Когда засмеется сфинкс
Шрифт:
— А сам Дылда? — начал было Фрэнк. — Он что, останется?
— Не твоя печаль, у нас свои дела — у него свои, — оборвал резко Косой. — Не будь любопытным, предупреждал же.
По вытоптанной среди репейника, крапивы и вереска узенькой дорожке они дошли до глубокого оврага, на дне которого темнела пахнущая помойкой жирная вода, по переброшенным через него двум бревнам перебрались на противоположный склон, перелезли изгородь из ржавой колючей проволоки и очутились на окраине.
Косой остановился, не спеша достал из карманчика рубашки окурок, прикурил, сплюнул прилипшие к губам табачинки и сказал:
— Мы сегодня пройдемся
— А что станем делать?
— Ты пока ничего, не гоношись, ну а я — что подвернется.

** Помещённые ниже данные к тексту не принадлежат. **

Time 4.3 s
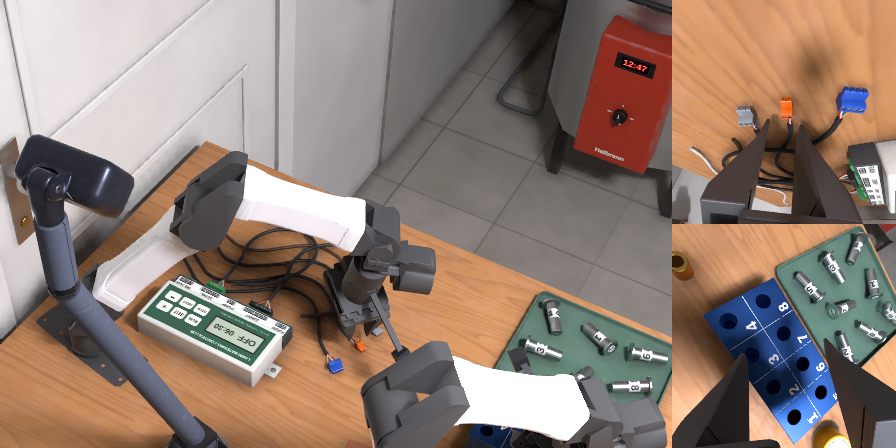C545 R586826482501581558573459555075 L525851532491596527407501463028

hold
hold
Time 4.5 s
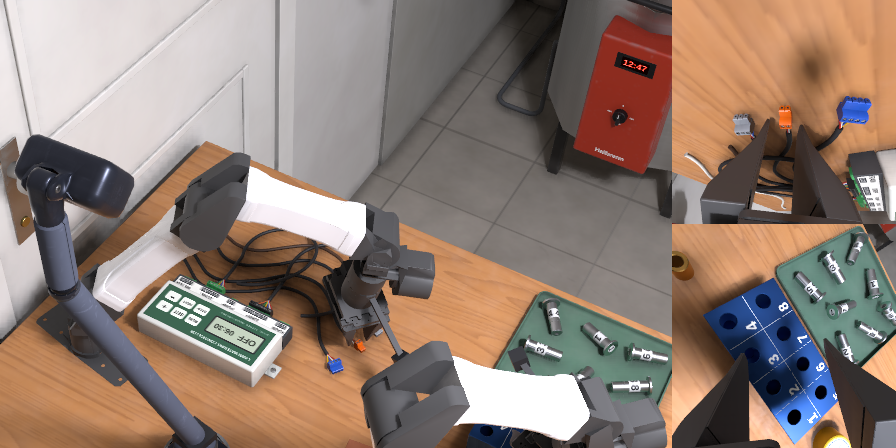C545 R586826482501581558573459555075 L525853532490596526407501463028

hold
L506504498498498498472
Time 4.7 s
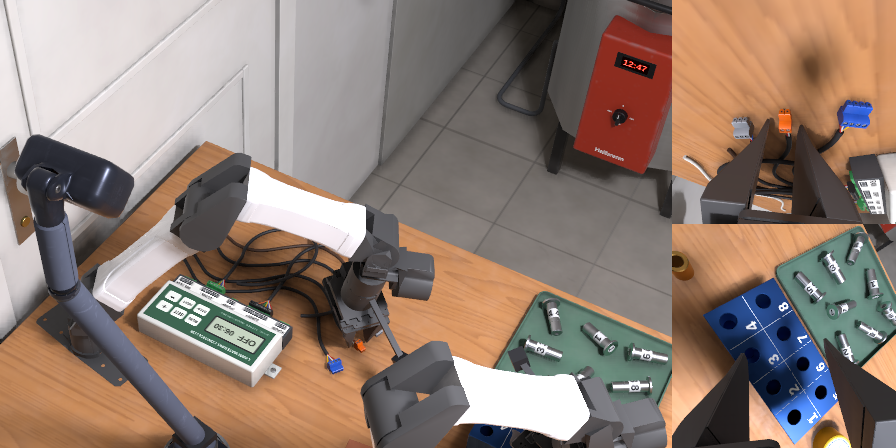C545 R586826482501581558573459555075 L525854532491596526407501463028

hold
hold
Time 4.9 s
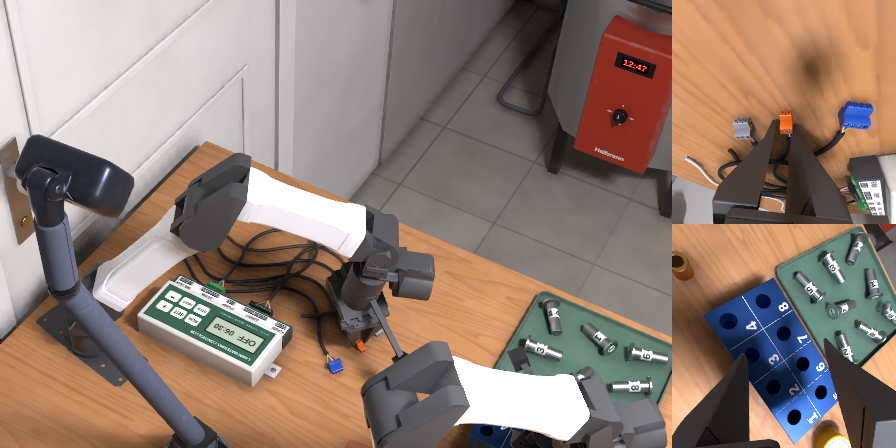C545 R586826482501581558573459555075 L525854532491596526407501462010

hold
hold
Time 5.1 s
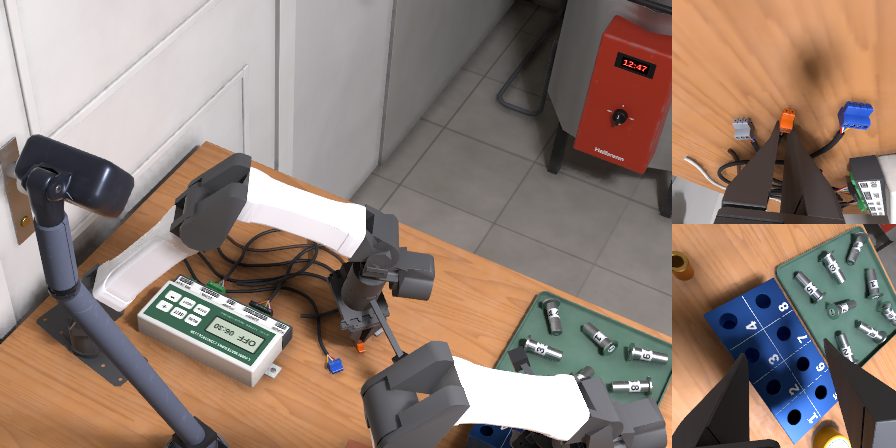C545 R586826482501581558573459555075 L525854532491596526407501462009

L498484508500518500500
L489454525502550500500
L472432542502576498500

Одним словом к утру мы, хоть лопни, должны выложить Дылде не менее десяти долларов — он, гад, опять, видно, в карты продулся; не достанем — хана.

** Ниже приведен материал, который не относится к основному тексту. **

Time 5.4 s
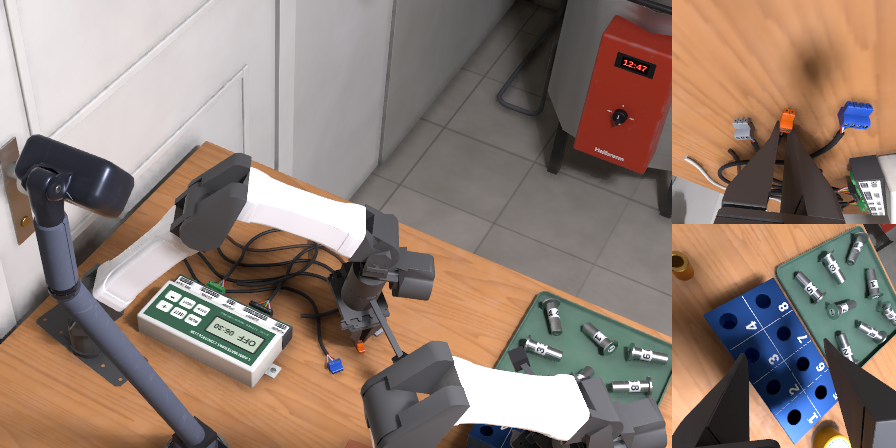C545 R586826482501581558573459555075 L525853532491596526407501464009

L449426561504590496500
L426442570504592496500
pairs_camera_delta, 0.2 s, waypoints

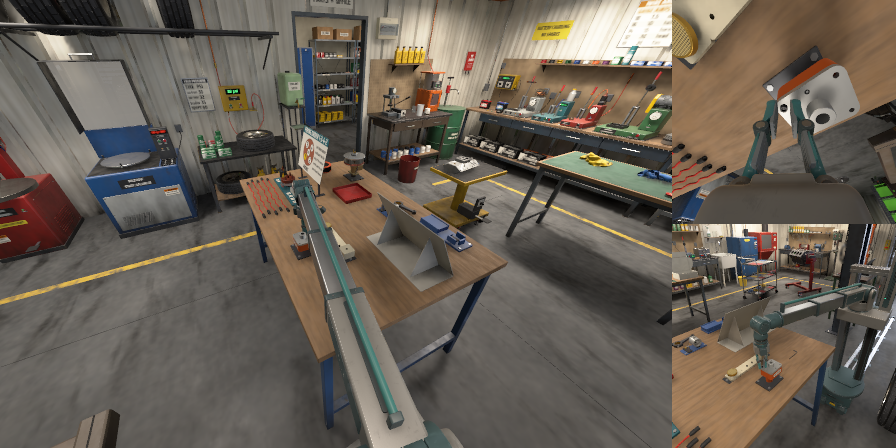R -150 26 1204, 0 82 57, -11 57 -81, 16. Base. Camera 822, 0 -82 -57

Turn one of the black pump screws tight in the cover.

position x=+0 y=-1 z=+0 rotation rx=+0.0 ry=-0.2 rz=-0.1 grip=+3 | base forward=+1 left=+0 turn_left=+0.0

— А что он нам сделает, изобьет?
— На первый раз тебя обязательно, для острастки. Правда, не сам — это редко, в крайнем случае. Если сам — не приведи бог, второго раза не захочешь, можешь не сомневаться, наизнанку вывернешься, а деньжата приволокешь.
— Так где же мы их возьмем, десять долларов? — с тревогой спросил Фрэнк. — Это же очень много, столько и заработать трудно.
— Я же сказал — где придется. У пивных можно сорвать, у моряков-иностранцев, они города не знают — их облапошить ничего не стоит. У баров и кафе, когда народа много, или у гостиниц: такси кому поймать, дверцу открыть, багаж поднести или деваху в номер препроводить. Главное, не суетись, держи ухо востро, на глаза копам не попадайся — заметут. Короче, пасись возле меня и присматривайся, где и что раздобыть. Парень ты вроде смышленый, не то что какой-нибудь тупой ниггер.
— А у вас и негры есть?
— Всякой твари по паре — и негры и пуэрториканцы. Правда, их Дылда не жалует — это он их ниггерами зовет. Но особенно не переносит китайцев, видно, насолили ему когда-то, вот и бесится. Если китаец подвернется, измордует до полусмерти.
— Но почему? Они ведь тоже люди, китайцы-то?
— А за здорово живешь, не будь китайцем, и баста — весь сказ, вот за что.
— Странный он человек, твой Дылда, — пробормотал Фрэнк.
— Странный человек? — Косой замедлил шаг и посмотрел ему в глаза. — Зверь он и паскуда. Ну да лучше не стоит об этом, за работу пора, а то, не ровен час, утром на своей шкуре испытаем, что он за человек. Пошли.
Улица, на которой располагались пивные, забегаловки и другие самые дешевые и низкопробные заведения, змеилась вдоль набережной. По обе стороны, переходя один в другой, тянулись дома в большинстве в два, редко в три этажа. Широкие полосы света из окон, витрин, распахнутых настежь дверей ночных лавок падали на пыльный заплеванный тротуар, кудрявились в скорлупках арахисовых орехов и банановой шелухи, блекли на проезжей части, порой вспыхивали на лакированных боках проносившихся автомобилей, на никеле мотоциклов. В свете рекламных огней текла говорливая, пестрая толпа. Несмотря на поздний час, народа было много. Сплошь и рядом попадались группы моряков по пять-шесть человек в форме всех континентов. Сновали какие-то пронырливые, щегольски одетые людишки, стреляли угольками-глазками, предлагали что-то из-под полы, в подъездах и арках стояли вульгарно раскрашенные женщины
Мальчишки дважды прошли улицу из конца в конец.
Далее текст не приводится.